Ja, der Habsburger Maximilian I. war ein „INFLUENCER“ – in seinem Denken war er seiner Zeit weit voraus: er förderte und nutzte die neuen druckgrafischen Möglichkeiten seiner Zeit wie jemand, der wusste, dass er niemals die finanziellen Mittel haben würde, sich Ehrenpforten oder Triumphzüge real leisten zu können! Der sich aber umso vehementer ihrer Verbreitung mittels der Druckgrafik bedienen wollte. Seine Selbstdarstellung steigerte er um des Erkennungswertes willens und nutzte seine Nase als „Markenzeichen“. Kein anderer Herrscher seiner Epoche war so darauf bedacht, seine „Gedechtnus“ zu wahren und zu verbreiten. Seine in Auftrag gegebenen Kunstwerke, verblüfften seine Zeitgenossen. Auch zum hohen Preis von Schulden, die er hinterließ.
ABER: sein Kalkül ist aufgegangen, er hat es tatsächlich geschafft, unvergessen zu bleiben. Bei seinem 500. Todestag stößt man überall auf seine „Werbekampagnen“ – seien es seine Biografie/Weisskunig, sein verschlüsselter Abenteuerroman/Theuerdank oder seine Aufzeichnungen über Turniere & Mummereien /Freydal – man wird sich dabei bewusst, dass er heute ein ausgezeichneter Werbemanager wäre.
MAXIMILIAN I. (1459–1519) – EIN FRÜHES WERBETALENT?
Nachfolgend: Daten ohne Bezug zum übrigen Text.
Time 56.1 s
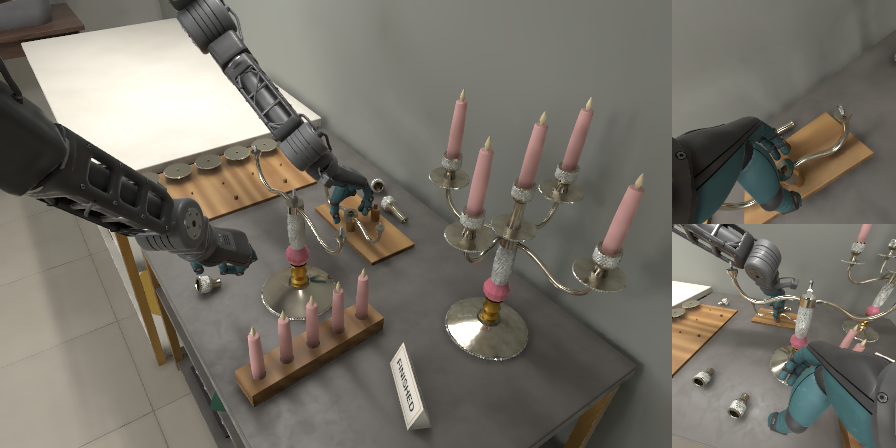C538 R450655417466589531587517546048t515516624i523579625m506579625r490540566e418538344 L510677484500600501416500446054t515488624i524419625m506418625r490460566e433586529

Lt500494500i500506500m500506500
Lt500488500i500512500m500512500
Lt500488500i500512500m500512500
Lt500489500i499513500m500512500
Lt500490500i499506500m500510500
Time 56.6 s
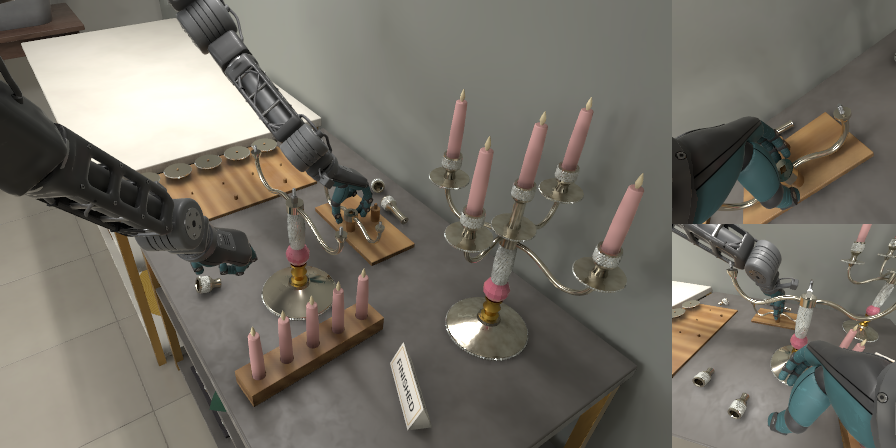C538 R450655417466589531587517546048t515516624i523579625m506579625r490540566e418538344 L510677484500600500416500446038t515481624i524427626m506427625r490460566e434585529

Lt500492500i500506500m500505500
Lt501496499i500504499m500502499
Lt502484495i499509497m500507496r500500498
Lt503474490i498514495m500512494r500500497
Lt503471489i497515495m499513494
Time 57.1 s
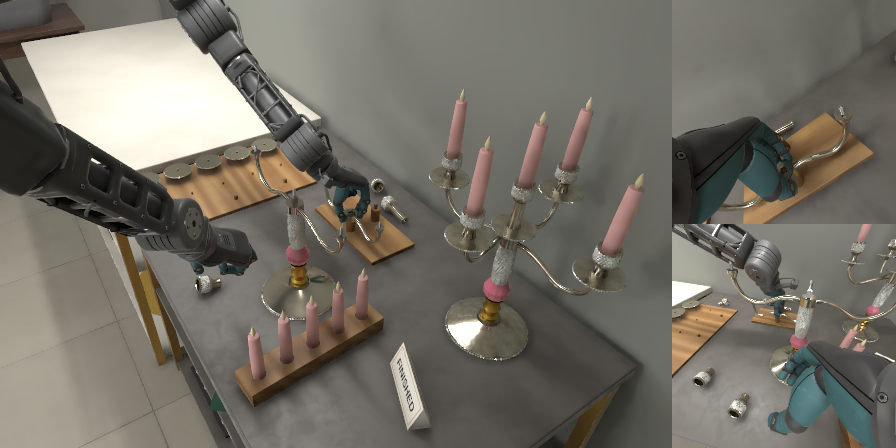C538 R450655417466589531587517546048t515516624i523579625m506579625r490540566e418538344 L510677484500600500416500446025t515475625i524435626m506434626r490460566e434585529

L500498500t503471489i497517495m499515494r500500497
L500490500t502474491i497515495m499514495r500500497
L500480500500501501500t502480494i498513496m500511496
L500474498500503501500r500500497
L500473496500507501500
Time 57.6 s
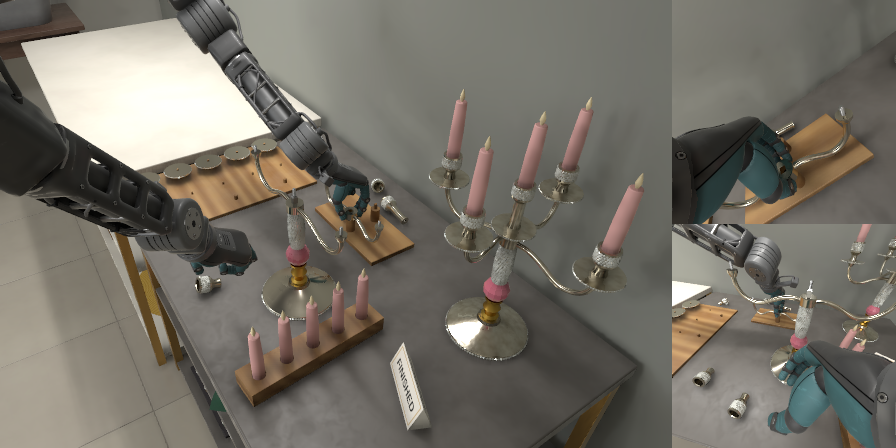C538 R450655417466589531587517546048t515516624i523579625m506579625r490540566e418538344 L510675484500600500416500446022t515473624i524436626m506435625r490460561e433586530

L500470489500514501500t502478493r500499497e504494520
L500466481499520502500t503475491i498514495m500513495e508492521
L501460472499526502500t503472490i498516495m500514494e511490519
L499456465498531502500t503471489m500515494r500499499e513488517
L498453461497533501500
Betrachtet man die Persönlichkeit Kaiser Maximilians I., fällt einem sofort sein professioneller Umgang mit den Medien seiner Zeit auf: er war der erster Herrscher, welcher bewusst die Druckgrafik für politische Propaganda einsetzte, welcher sich selbst geschickt positionierte und sein unverkennbares Profil im ganzen Reich verbreiten ließ, sei es mittels Holzschnitten, Münzen oder Medaillen. Er war der erste Regent, welcher omnipräsent war, den seine Untertanen auch aus Abbildungen kannten. Diese Popularität besaß er schon zu Lebzeiten – was ihn von anderen Herrschern grundlegend unterscheidet.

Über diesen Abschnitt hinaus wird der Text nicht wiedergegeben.